According to UN data as of 7 February 2023, the number of refugees from Ukraine registered in European countries exceeded 8 million. 4,830,738 of them applied for international assistance in one of the EU countries. More than 1.5 million did so in Poland, which provided them with immediate access to health care, the labour market, education and above all: her citizens welcomed the refugees into their homes. This is all very much recognised and appreciated from a European perspective, both in the aspect of humanitarian and security policy", emphasises Eugeniusz Smolar of the Centre for International Relations.

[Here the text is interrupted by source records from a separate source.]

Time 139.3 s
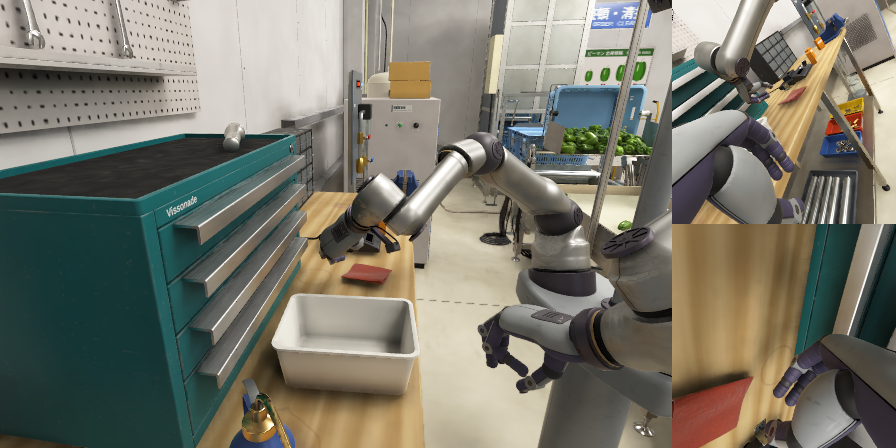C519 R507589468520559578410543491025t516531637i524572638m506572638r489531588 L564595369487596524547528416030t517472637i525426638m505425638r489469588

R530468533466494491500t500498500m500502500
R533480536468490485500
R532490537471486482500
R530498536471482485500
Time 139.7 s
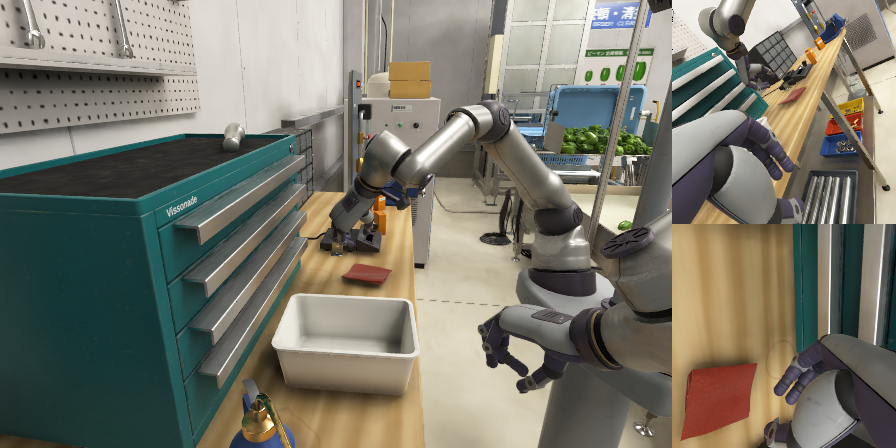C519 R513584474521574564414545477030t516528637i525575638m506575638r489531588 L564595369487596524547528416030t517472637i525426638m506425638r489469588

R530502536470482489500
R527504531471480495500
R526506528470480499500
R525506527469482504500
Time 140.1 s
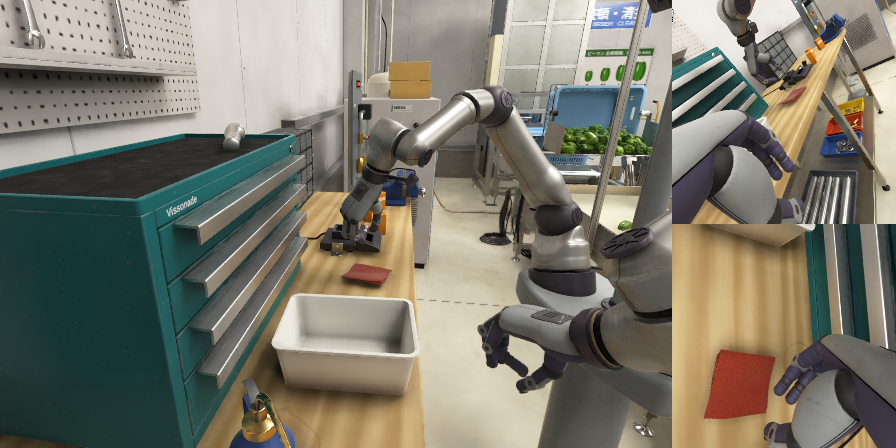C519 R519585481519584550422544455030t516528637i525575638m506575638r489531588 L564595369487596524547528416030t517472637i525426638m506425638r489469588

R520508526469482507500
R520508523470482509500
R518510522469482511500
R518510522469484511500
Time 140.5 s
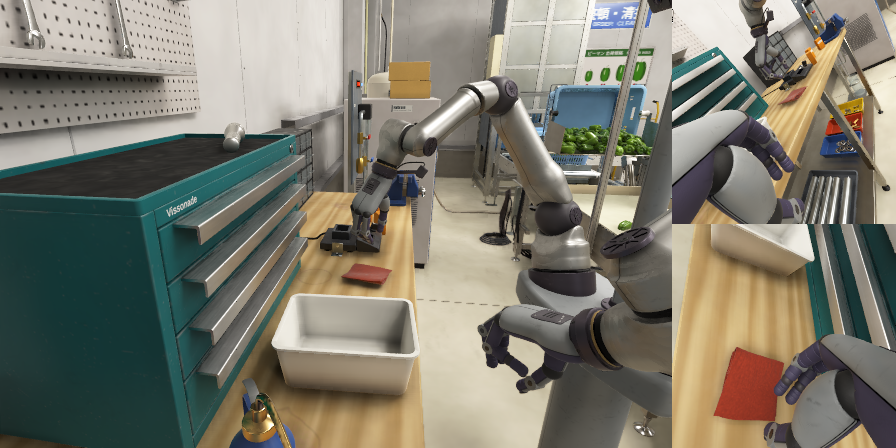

“From the German perspective, the scale of the unconditional aid that Poland provided to Ukraine at all levels: state, local government, non-governmental or human, was something unbelievable", says Dr Anna Kwiatkowska, head of the German Department of the Centre for Eastern Studies. She explains that for years, the discourse in Germany was dominated by the myth of Poles as xenophobes and nationalists. It was a result of, among other things, media coverage after the migration crisis of 2015 and 2016, when Poland (along with other Visegrad countries) opposed the migrants relocation mechanism. By the way: disagreement with EU migration policy and not being open to newcomers was one of the few ties that cinched the region together.